Prostanthera petraea is a species of flowering plant in the family Lamiaceae and is endemic to a restricted area near the Queensland–New South Wales border. It is a large shrub to small tree with ridged, glandular branches, egg-shaped leaves and white flowers usually without markings.

==Description==
Prostanthera petraea is a shrub or small tree that typically grows to a height of 1–3 m and has branches with two longitudinal ridges. The leaves are dull olive-green above, much paler below, egg-shaped, 40–70 mm long and 12–26 mm wide on a petiole about 5–12 mm long. The flowers are arranged in groups near the ends of branchlets with bracteoles 2.5–3 mm long at the base, but that fall off as the flower develops. The sepals are light green and form a tube 4.5–5 mm long with two lobes, the lower lobe 3.5–4 mm long and the upper lobe 2.5–3.3 mm long. The petals are white, usually without markings, 8–12 mm long forming a tube 5–6 mm long with two lips. The central lobe of the lower lip is 5.5–7 mm long and 4.5–5.5 mm wide and the side lobes are 5–6 mm long and 3–3.5 mm wide. The upper lip is 4–5 mm long and 10–12 mm wide with a central notch 2–4 mm long. Flowering occurs from late spring to early summer.

==Taxonomy==
Prostanthera petraea was first formally described in 2006 by Barry Conn in the journal Telopea from material collected in Bald Rock National Park in 1992.
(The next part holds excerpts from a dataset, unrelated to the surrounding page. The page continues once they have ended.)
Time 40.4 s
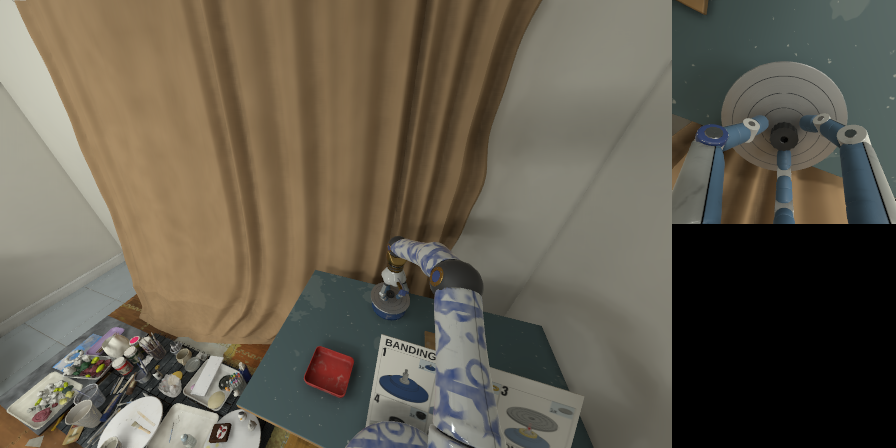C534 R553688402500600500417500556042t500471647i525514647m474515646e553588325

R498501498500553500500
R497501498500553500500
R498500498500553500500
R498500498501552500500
==Distribution and habitat==
This mint-bush grows in woodland amongst granite boulders in the Boonoo Boonoo - Bald Rock area in far south-east Queensland and the Northern Tablelands of north-eastern New South Wales.

==Conservation status==
Prostanthera petraea is classified as "near threatened" in Queensland under the Queensland Government Nature Conservation Act 1992.